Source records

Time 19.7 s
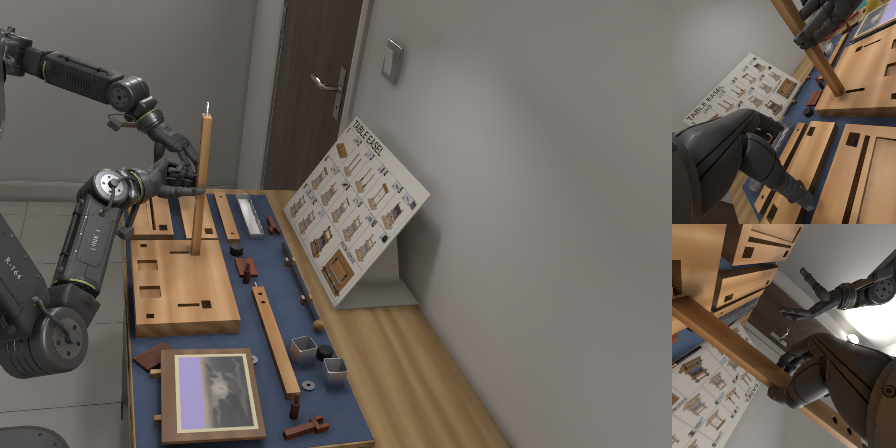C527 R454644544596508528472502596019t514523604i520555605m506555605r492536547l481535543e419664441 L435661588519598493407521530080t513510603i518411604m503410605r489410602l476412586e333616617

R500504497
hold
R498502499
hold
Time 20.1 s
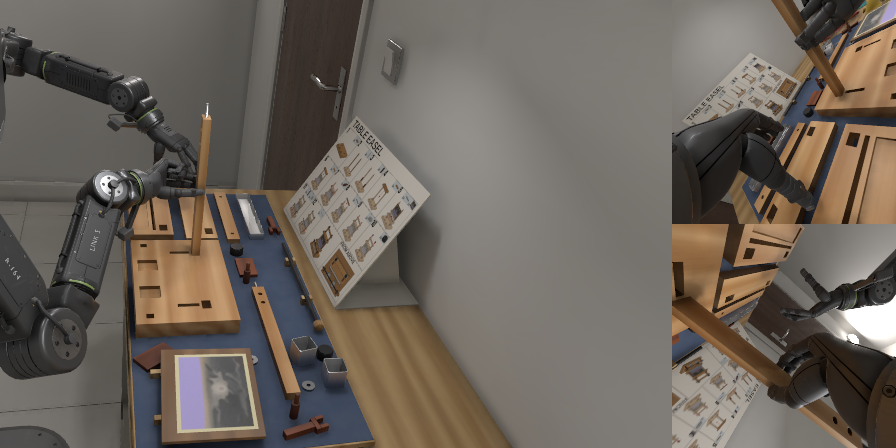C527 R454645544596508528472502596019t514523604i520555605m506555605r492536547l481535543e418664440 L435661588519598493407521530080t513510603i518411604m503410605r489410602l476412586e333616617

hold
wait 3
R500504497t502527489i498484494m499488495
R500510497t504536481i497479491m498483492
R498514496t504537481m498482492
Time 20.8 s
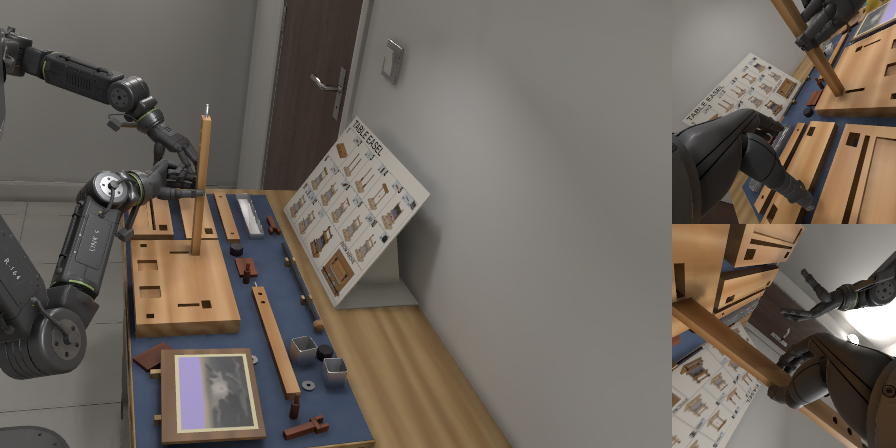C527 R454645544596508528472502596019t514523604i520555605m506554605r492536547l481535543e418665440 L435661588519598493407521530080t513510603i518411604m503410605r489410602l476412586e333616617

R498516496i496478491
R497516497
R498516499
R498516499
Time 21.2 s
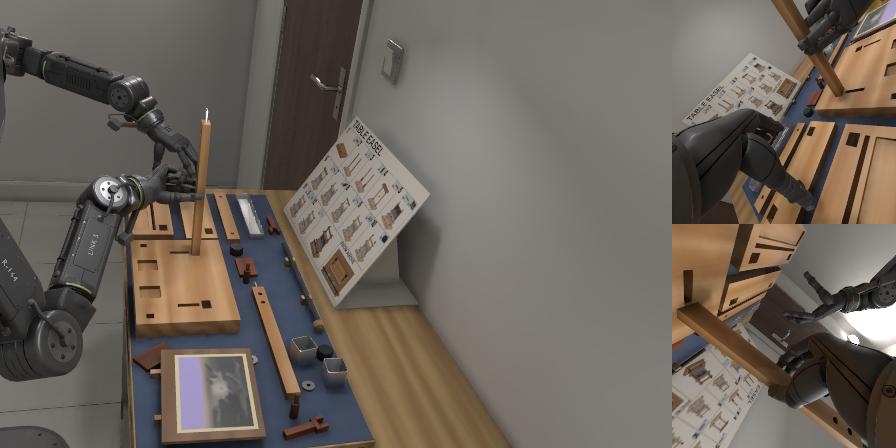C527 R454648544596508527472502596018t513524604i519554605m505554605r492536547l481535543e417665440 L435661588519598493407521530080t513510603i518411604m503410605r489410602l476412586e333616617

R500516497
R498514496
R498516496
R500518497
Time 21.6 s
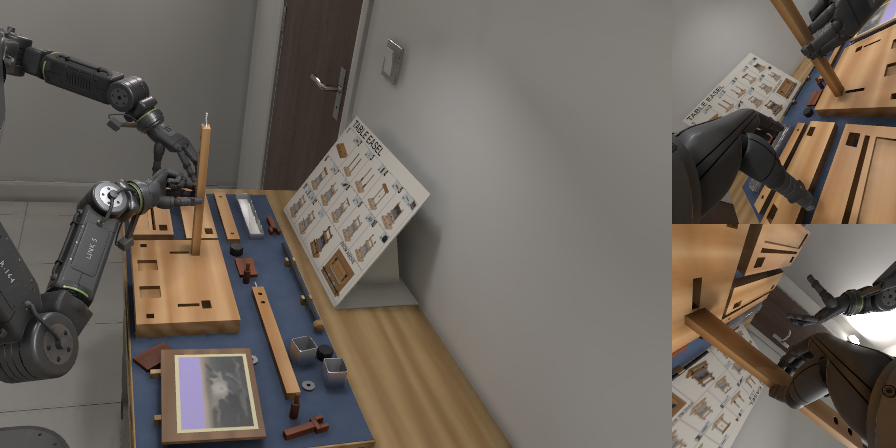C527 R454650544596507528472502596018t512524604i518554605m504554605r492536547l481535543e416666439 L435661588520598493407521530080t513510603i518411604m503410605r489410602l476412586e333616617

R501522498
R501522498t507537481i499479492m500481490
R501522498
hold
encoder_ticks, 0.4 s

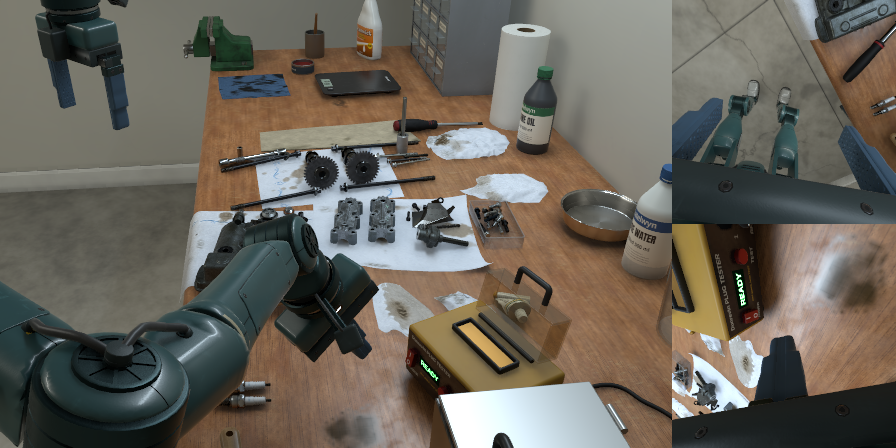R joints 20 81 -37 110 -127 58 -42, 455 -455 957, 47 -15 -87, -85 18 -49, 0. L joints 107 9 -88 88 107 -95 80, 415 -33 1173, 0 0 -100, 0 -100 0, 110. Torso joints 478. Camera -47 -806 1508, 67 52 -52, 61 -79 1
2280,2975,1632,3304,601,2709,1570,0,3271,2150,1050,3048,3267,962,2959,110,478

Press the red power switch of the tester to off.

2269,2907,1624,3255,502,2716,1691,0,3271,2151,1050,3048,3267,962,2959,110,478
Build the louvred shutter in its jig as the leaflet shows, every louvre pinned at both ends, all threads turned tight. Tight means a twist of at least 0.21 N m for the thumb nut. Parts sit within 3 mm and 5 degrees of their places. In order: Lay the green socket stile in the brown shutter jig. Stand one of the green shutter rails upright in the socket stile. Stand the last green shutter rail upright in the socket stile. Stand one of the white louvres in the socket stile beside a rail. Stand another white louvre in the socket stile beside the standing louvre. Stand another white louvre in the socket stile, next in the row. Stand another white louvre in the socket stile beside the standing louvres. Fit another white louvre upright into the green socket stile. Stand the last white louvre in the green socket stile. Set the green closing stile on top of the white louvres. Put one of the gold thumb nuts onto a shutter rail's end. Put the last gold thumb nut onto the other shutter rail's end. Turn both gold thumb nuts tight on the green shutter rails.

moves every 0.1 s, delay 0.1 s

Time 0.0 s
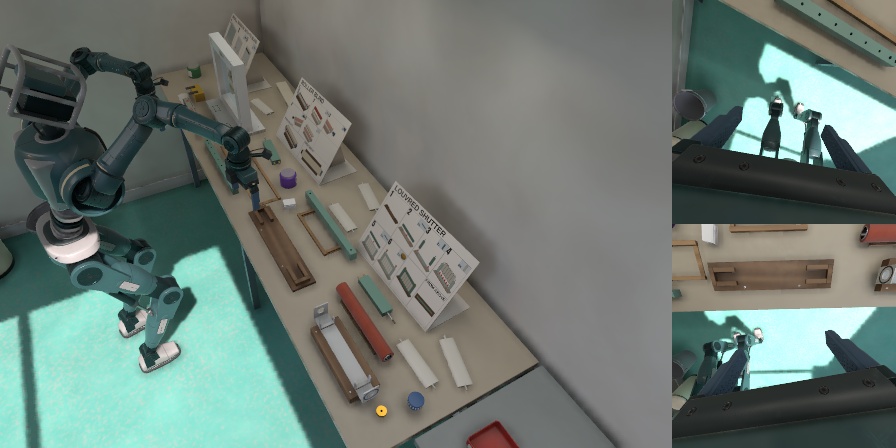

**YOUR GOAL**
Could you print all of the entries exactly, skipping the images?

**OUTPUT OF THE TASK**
Time 19.7 s
C527 R454644544596508528472502596019t514523604i520555605m506555605r492536547l481535543e419664441 L435661588519598493407521530080t513510603i518411604m503410605r489410602l476412586e333616617

R500504497
hold
R498502499
hold
Time 20.1 s
C527 R454645544596508528472502596019t514523604i520555605m506555605r492536547l481535543e418664440 L435661588519598493407521530080t513510603i518411604m503410605r489410602l476412586e333616617

hold
wait 3
R500504497t502527489i498484494m499488495
R500510497t504536481i497479491m498483492
R498514496t504537481m498482492
Time 20.8 s
C527 R454645544596508528472502596019t514523604i520555605m506554605r492536547l481535543e418665440 L435661588519598493407521530080t513510603i518411604m503410605r489410602l476412586e333616617

R498516496i496478491
R497516497
R498516499
R498516499
Time 21.2 s
C527 R454648544596508527472502596018t513524604i519554605m505554605r492536547l481535543e417665440 L435661588519598493407521530080t513510603i518411604m503410605r489410602l476412586e333616617

R500516497
R498514496
R498516496
R500518497
Time 21.6 s
C527 R454650544596507528472502596018t512524604i518554605m504554605r492536547l481535543e416666439 L435661588520598493407521530080t513510603i518411604m503410605r489410602l476412586e333616617

R501522498
R501522498t507537481i499479492m500481490
R501522498
hold
encoder_ticks, 0.4 s

R joints 20 81 -37 110 -127 58 -42, 455 -455 957, 47 -15 -87, -85 18 -49, 0. L joints 107 9 -88 88 107 -95 80, 415 -33 1173, 0 0 -100, 0 -100 0, 110. Torso joints 478. Camera -47 -806 1508, 67 52 -52, 61 -79 1
2280,2975,1632,3304,601,2709,1570,0,3271,2150,1050,3048,3267,962,2959,110,478

Press the red power switch of the tester to off.

2269,2907,1624,3255,502,2716,1691,0,3271,2151,1050,3048,3267,962,2959,110,478
Build the louvred shutter in its jig as the leaflet shows, every louvre pinned at both ends, all threads turned tight. Tight means a twist of at least 0.21 N m for the thumb nut. Parts sit within 3 mm and 5 degrees of their places. In order: Lay the green socket stile in the brown shutter jig. Stand one of the green shutter rails upright in the socket stile. Stand the last green shutter rail upright in the socket stile. Stand one of the white louvres in the socket stile beside a rail. Stand another white louvre in the socket stile beside the standing louvre. Stand another white louvre in the socket stile, next in the row. Stand another white louvre in the socket stile beside the standing louvres. Fit another white louvre upright into the green socket stile. Stand the last white louvre in the green socket stile. Set the green closing stile on top of the white louvres. Put one of the gold thumb nuts onto a shutter rail's end. Put the last gold thumb nut onto the other shutter rail's end. Turn both gold thumb nuts tight on the green shutter rails.

moves every 0.1 s, delay 0.1 s

Time 0.0 s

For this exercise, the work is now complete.